¿Cómo se asegura que una gran obra hidráulica opere cumpliendo estrictamente sus compromisos ambientales en un territorio ambientalmente sensible y marcado por condiciones extremas? ¿Qué implica mantener un embalse en funcionamiento bajo altos estándares de seguimiento, control y coordinación institucional?
En la Región de Arica y Parinacota, el Embalse Chironta representa una infraestructura clave para el riego agrícola y la seguridad hídrica del Valle de Lluta. Desde su entrada en operación, ORBE Ambiental & Legal ha desempeñado un rol central en la ejecución del Plan de Seguimiento Ambiental, acompañando técnica y estratégicamente a la Dirección de Obras Hidráulicas (DOH) para asegurar el cumplimiento de la Resolución de Calificación Ambiental (RCA N°036/2014).

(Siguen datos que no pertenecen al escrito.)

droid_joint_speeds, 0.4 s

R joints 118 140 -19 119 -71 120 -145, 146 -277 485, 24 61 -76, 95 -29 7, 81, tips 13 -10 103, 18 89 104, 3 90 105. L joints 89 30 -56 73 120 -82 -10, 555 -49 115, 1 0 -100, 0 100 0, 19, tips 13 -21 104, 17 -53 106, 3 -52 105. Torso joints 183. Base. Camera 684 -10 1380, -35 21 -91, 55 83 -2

Durante el período 2024–2026, el equipo de ORBE ha estado a cargo del seguimiento de componentes críticos como flora y fauna, calidad de aguas, caudal ecológico, niveles freáticos, patrimonio arqueológico y el monitoreo del humedal de la desembocadura del río Lluta, declarado Santuario de la Naturaleza. Todo ello bajo una lógica de presencia permanente, análisis técnico continuo y coordinación directa con la autoridad.
Conversamos con Matías Trevizán, Jefe de Proyecto de ORBE, sobre la experiencia de liderar este desafiante servicio ambiental y los aprendizajes que deja la operación del Embalse Chironta.

¿Cuál es tu evaluación del nivel de cumplimiento ambiental del Embalse Chironta en esta etapa de operación?
El balance es muy positivo. Se trata de un proyecto que conocemos desde sus inicios y que tiene una alta visibilidad a nivel regional, tanto por su importancia hídrica como por las expectativas ambientales que genera. Durante este período hemos logrado cumplir íntegramente los compromisos establecidos en la RCA, respondiendo de manera sólida a los procesos de fiscalización y a los requerimientos de información de la autoridad ambiental.
¿Qué tan desafiante ha sido coordinar al equipo y ejecutar el servicio en una zona como el Valle de Lluta?
Es un desafío relevante, principalmente por tratarse de una zona extrema con una dinámica hídrica y ecológica muy particular. Sin embargo, el equipo cuenta con experiencia en proyectos de este tipo para el MOP, lo que nos permite anticipar escenarios y planificar adecuadamente las campañas de terreno. Esa experiencia ha sido clave para cumplir los programas de trabajo y mantener la continuidad del seguimiento ambiental.

El proyecto incluye monitoreos en áreas altamente sensibles, como el humedal del río Lluta. ¿Qué destaca de ese trabajo?
El humedal es un componente ambiental de altísimo valor ecológico y requiere un enfoque muy cuidadoso. Los monitoreos deben ejecutarse con planificación, respeto por el entorno y un conocimiento profundo del territorio. Es una de las tareas más exigentes, pero también una de las más satisfactorias desde el punto de vista técnico y ambiental, por la biodiversidad que alberga y la relevancia que tiene para la región.
¿Qué rol ha jugado la relación con la Inspección Fiscal y la DOH en el desarrollo del proyecto?
La comunicación ha sido fundamental. La DOH supervisa este tipo de proyectos desde el nivel central, por lo que la entrega oportuna de información, la transparencia técnica y la disposición permanente para resolver contingencias son claves para generar confianza. En ese sentido, hemos logrado posicionarnos como un apoyo estratégico para la DOH, actuando como un verdadero partner técnico durante toda la operación.
Mirando este ciclo de trabajo, ¿qué aspecto consideras más relevante para la gestión ambiental del embalse?
Destacaría la continuidad y el enfoque preventivo. El embalse ya supera los tres años de operación y durante todo este tiempo hemos mantenido una vigilancia constante de los componentes ambientales, recomendando medidas oportunas y ajustando la gestión cuando es necesario. Esto ha permitido que el proyecto opere sin procesos sancionatorios, en un entorno ambientalmente controlado, entendiendo que la gestión ambiental en este tipo de obras es un desafío permanente y de largo plazo.
Esta experiencia en el Embalse Chironta reafirma el rol de ORBE Ambiental & Legal como socio técnico en la operación ambiental de infraestructura estratégica, combinando conocimiento territorial, rigor normativo y gestión continua para proteger los ecosistemas y asegurar la sostenibilidad de los proyectos.